Subcostal TAP Block vs. IV Morphine – Which is better for lap cholecystectomy?

A comparison of analgesic efficacy between oblique subcostal transversus abdominis plane block and intravenous morphine for laparascopic cholecystectomy. A prospective randomized controlled trial. CK Chen et al. Korean J Anesthesiol. 2013 Jun;64(6):511-516


The ultrasound-guided oblique subcostal transversus abdominis plane (OSTAP) block provides a wider area of sensory block to the anterior abdominal wall than the classical posterior approach. We compared the intra-operative analgesic efcacy of OSTAP block with conventional intravenous (IV) morphine during laparoscopic cholecystectomy.



Forty adult patients undergoing laparoscopic cholecystectomy under standard general anesthesia, were randomly assigned for either bilateral OSTAP block using 1.5 mg/kg ropivacaine on each side (n = 20) or IV morphine 0.1 mg/kg (n = 20). The intra-operative pulse rate, systolic and diastolic blood pressure and mean arterial blood pressure were monitored every fve minutes. Repetitive boluses of IV fentanyl 0.5 μg/kg were given as rescue analgesia when any of the above-mentioned parameters rose more than 15% from the baseline values. Time to extubation was documented. Additional boluses of IV morphine 0.05 mg/kg were administered in the recovery room if the recorded visual analogue score (VAS) was more than 4. Nausea and vomiting score, as well as sedation score were recorded.
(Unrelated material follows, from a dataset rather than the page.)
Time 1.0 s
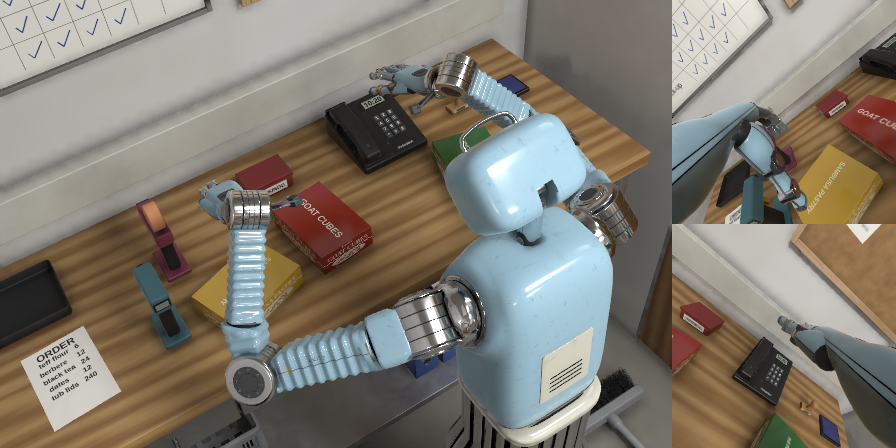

The morphine group required more rescue fentanyl as compared to the OSTAP block group but the difference was not significant statistically. Time to extubation was significantly shorter in the OSTAP block group (mean [SD] 10.4 [2.60] vs 12.4 [2.54] min; P = 0.021). Both methods provided excellent analgesia and did not difer in postoperative morphine requirements. No between-group diferences in sedation score and incidence of nausea and vomiting were demonstrated.


Authors’ conclusions

Ultrasound-guided OSTAP block has an important role as part of balanced anesthesia. It is as efficacious as IV morphine in providing effective analgesia during laparoscopic cholecystectomy.


This was a simple concept, exploring analgesia options in day case abdominal surgery. The trial aimed to promote theatre efficiency through early extubation and faster recovery. It was also devised to reduce the rates of chronic pain from abdominal surgery.

Anaesthetists and patients were fairly randomised and all efforts made to prevent bias by blinding both patients and investigators. All patients were accounted for and the two groups similar and treated equally aside from the experimental intervention.


The sample size is relatively small. Perhaps the dose in the Morphine arm was generous for the nature of surgery. The TAP blocks were all performed by the same anaesthetist, skilled at performing the procedure. It only looked at patients undergoing laparoscopic cholecystectomy and not other abdominal surgeries. Statistically values quoted as significant, but no mention of confidence intervals.


Would it change my practice?

For routine day case lap. Cholecystectomies, probably not. I personally do not use Morphine, so it would be interesting to see a comparison with Fentanyl as primary systemic analgesia.

The time for perform the block is also operator-dependant, and surgeons patience is paramount.

Further work would be needed to assess incidence of pain at 6-months.